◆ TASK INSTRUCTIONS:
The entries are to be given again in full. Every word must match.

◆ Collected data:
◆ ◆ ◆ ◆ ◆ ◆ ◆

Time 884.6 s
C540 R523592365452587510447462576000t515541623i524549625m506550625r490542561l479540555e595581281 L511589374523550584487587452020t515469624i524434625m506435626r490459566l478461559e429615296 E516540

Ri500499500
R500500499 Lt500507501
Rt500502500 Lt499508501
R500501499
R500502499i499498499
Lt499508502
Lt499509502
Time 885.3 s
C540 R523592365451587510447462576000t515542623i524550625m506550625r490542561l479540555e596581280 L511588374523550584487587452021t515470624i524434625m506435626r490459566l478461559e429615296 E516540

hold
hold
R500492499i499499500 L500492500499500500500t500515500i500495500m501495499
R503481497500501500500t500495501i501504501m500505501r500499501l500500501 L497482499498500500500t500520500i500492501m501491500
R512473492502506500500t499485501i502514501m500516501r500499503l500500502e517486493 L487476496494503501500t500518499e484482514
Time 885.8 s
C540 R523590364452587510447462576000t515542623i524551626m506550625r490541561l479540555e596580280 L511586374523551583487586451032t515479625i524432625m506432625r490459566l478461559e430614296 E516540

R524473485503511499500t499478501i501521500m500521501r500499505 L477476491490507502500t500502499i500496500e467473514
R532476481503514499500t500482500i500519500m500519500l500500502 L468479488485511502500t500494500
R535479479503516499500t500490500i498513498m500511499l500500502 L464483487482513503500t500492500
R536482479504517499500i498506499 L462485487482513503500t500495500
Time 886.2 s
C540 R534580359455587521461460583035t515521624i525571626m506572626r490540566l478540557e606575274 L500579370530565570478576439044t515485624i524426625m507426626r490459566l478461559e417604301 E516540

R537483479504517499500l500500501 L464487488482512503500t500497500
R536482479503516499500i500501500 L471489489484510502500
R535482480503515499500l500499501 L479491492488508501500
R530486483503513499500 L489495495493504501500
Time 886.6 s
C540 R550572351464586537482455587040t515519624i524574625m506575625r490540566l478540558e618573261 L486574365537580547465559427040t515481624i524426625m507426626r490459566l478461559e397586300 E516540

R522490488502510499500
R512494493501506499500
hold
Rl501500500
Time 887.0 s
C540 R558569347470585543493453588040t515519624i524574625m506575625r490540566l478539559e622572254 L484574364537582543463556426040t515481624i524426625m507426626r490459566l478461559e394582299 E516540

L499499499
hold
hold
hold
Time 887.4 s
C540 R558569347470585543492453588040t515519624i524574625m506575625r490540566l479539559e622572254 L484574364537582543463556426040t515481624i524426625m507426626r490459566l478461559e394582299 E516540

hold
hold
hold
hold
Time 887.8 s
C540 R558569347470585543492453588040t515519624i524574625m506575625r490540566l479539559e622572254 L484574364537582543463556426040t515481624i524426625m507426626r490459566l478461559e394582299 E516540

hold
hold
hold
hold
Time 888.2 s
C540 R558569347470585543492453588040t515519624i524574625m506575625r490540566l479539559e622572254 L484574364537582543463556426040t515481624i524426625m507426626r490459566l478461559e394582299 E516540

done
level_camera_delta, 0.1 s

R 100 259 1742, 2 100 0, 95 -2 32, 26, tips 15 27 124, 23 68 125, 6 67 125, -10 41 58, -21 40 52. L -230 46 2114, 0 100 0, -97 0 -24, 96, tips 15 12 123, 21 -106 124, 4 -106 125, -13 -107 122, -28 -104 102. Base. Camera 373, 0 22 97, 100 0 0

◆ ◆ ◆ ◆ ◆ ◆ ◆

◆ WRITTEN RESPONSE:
Time 884.6 s
C540 R523592365452587510447462576000t515541623i524549625m506550625r490542561l479540555e595581281 L511589374523550584487587452020t515469624i524434625m506435626r490459566l478461559e429615296 E516540

Ri500499500
R500500499 Lt500507501
Rt500502500 Lt499508501
R500501499
R500502499i499498499
Lt499508502
Lt499509502
Time 885.3 s
C540 R523592365451587510447462576000t515542623i524550625m506550625r490542561l479540555e596581280 L511588374523550584487587452021t515470624i524434625m506435626r490459566l478461559e429615296 E516540

hold
hold
R500492499i499499500 L500492500499500500500t500515500i500495500m501495499
R503481497500501500500t500495501i501504501m500505501r500499501l500500501 L497482499498500500500t500520500i500492501m501491500
R512473492502506500500t499485501i502514501m500516501r500499503l500500502e517486493 L487476496494503501500t500518499e484482514
Time 885.8 s
C540 R523590364452587510447462576000t515542623i524551626m506550625r490541561l479540555e596580280 L511586374523551583487586451032t515479625i524432625m506432625r490459566l478461559e430614296 E516540

R524473485503511499500t499478501i501521500m500521501r500499505 L477476491490507502500t500502499i500496500e467473514
R532476481503514499500t500482500i500519500m500519500l500500502 L468479488485511502500t500494500
R535479479503516499500t500490500i498513498m500511499l500500502 L464483487482513503500t500492500
R536482479504517499500i498506499 L462485487482513503500t500495500
Time 886.2 s
C540 R534580359455587521461460583035t515521624i525571626m506572626r490540566l478540557e606575274 L500579370530565570478576439044t515485624i524426625m507426626r490459566l478461559e417604301 E516540

R537483479504517499500l500500501 L464487488482512503500t500497500
R536482479503516499500i500501500 L471489489484510502500
R535482480503515499500l500499501 L479491492488508501500
R530486483503513499500 L489495495493504501500
Time 886.6 s
C540 R550572351464586537482455587040t515519624i524574625m506575625r490540566l478540558e618573261 L486574365537580547465559427040t515481624i524426625m507426626r490459566l478461559e397586300 E516540

R522490488502510499500
R512494493501506499500
hold
Rl501500500
Time 887.0 s
C540 R558569347470585543493453588040t515519624i524574625m506575625r490540566l478539559e622572254 L484574364537582543463556426040t515481624i524426625m507426626r490459566l478461559e394582299 E516540

L499499499
hold
hold
hold
Time 887.4 s
C540 R558569347470585543492453588040t515519624i524574625m506575625r490540566l479539559e622572254 L484574364537582543463556426040t515481624i524426625m507426626r490459566l478461559e394582299 E516540

hold
hold
hold
hold
Time 887.8 s
C540 R558569347470585543492453588040t515519624i524574625m506575625r490540566l479539559e622572254 L484574364537582543463556426040t515481624i524426625m507426626r490459566l478461559e394582299 E516540

hold
hold
hold
hold
Time 888.2 s
C540 R558569347470585543492453588040t515519624i524574625m506575625r490540566l479539559e622572254 L484574364537582543463556426040t515481624i524426625m507426626r490459566l478461559e394582299 E516540

done
level_camera_delta, 0.1 s

R 100 259 1742, 2 100 0, 95 -2 32, 26, tips 15 27 124, 23 68 125, 6 67 125, -10 41 58, -21 40 52. L -230 46 2114, 0 100 0, -97 0 -24, 96, tips 15 12 123, 21 -106 124, 4 -106 125, -13 -107 122, -28 -104 102. Base. Camera 373, 0 22 97, 100 0 0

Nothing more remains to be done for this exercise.